Classification of treatment-response as a function of θ and r when b > d. q = 0, s = 0.001, b = 0.9, d = 0.5. Regions are labelled according to the dynamics observed under treatment, assuming the dynamics were at equilibrium prior to treatment. In the bistable region, both the disease-free and total-infection stationary solutions are locally stable under treatment. The boundaries between the regions of strong delay, weak delay, and no delay are fuzzy, in the case of θ = 1, and the boundaries are even fuzzier for θ < 1. In the sliver between the dotted line and the solid line defining the bistable region our approximation to t_d in Eq. (4.8) fails because there is no nearby stationary solution to use for u* (see Fig. 4.4). In this sliver, the approximation method described in Appendix C can be used.

Fig. 4.4

Nullclines of System (2.7) when s = 0.001, q = 0.008, r = 0.8, d = 0.2, and b = 1.5 with before treatment, θ = 0 (left) and at the start of treatment, θ = 14/15 (right). The solid dots represent stationary solutions. The open dot in the right-hand plot corresponds to the attracting stationary solution in the left-hand plot and is the initial condition for the dynamics when treatment begins.

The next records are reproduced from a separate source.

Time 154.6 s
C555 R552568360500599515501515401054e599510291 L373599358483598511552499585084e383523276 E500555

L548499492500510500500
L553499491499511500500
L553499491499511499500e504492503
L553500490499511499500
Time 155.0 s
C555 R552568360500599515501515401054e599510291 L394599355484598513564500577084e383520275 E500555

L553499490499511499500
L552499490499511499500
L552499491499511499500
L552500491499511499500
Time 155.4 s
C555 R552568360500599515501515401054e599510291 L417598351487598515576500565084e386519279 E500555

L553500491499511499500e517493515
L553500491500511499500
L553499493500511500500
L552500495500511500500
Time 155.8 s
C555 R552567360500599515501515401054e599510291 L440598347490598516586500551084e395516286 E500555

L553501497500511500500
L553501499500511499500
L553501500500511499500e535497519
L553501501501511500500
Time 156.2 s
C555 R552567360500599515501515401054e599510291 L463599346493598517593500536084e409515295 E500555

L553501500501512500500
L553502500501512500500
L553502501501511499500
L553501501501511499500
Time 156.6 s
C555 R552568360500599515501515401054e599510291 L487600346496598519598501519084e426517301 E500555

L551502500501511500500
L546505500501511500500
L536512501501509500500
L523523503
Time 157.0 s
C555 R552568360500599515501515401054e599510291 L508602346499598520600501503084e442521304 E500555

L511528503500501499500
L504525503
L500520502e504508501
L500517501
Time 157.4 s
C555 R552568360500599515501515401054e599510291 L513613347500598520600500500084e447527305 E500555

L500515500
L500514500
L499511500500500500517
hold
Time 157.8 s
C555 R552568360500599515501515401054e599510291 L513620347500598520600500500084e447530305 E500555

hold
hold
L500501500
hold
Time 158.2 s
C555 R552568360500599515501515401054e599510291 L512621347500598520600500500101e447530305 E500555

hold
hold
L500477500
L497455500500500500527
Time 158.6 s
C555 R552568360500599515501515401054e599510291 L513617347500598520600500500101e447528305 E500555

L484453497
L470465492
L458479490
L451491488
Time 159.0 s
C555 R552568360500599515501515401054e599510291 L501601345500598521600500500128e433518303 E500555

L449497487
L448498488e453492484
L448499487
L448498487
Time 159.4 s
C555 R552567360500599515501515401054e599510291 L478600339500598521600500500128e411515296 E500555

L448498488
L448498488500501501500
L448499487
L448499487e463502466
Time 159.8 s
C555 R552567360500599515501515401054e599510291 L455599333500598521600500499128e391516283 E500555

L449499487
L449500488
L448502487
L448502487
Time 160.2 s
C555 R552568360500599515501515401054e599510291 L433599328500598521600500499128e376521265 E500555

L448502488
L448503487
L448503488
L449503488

The adjacent solid dot u* is the unstable stationary solution around which we linearize to approximate the treatment delay.

Fig. 4.5

Side-by-side comparison of contour plots of the treatment t_d using numerical solution of system (2.7) (left) and the Formula (4.8) derived from the linear approximation (right). The approximate bound on bistability, $\text{r}=\text{d}+\frac{\text{d}}{(1-\theta )\text{b}}$, labeled ∞, is the same in both plots. Contour heights are 10, 20,100 and ∞. Parameter values d=0.5, b=1, s=10⁻³, q=0.θ_c=0.5 when r=0 in both plots.

Fig. 4.6

Contour plot of the treatment delay t_d from Eq. (4.8) as functions of d and b when r =1,θ = 1, s = 10⁻³ and q=0. Contours at .1, 10, 20, 50, and 100. The dotted line d = rb/(1+b) is an upper bound on the region of strong-delay effect.

Fig. 4.7

Four contour plots of treatment delay t_d in the strong-delay region of Figure 4.3, calculated from Formula (4.8) when hepatocyte immigration is slow. In the parameter region above the ∞-contour, treatment is not sufficiently effective to overcome the local stability of the infected-cell population. Below the ∞-contour, treatment successfully clears infection, with the length of the delay given by the contour values. Parameter values are given at the top of each plot. The left-hand boundary in each plot corresponds to θ = θ_C when r = 0.

Fig. 4.8

Four contour plots of treatment delay t_d in the strong-delay region of Figure 4.3, calculated from Formula (4.8). Parameter values are stated at the top of each plot. In the parameter region above the ∞-contour, treatment is not sufficiently effective to overcome the local stability of the infected-cell population. Below the ∞-contour, treatment successfully clears infection, with the length of the delay given by the contour values. In these plots, immigration is fast (s = 10⁻²) and significantly reduces the delay before treatment reduces the number of infected cells, compared to Figure 4.7. The left-hand boundary in each plot corresponds to θ = θ_C when r = 0.

Fig. 4.9

Time series plot of changes in the number of infected cells under treatment with s = 0.001 (left) and q = 0.001 (right). As the curing of infected cells q is increased from 0 to 1, the treatment delay decreases from 15 to 0 (left). Similarly, treatment delay decreases as the immigration rate s increases (right). Note that only vary large values of s and q significantly effect the pre-treatment state. Parameter values d = 0.3, b = 3,θ = 1, r = 1.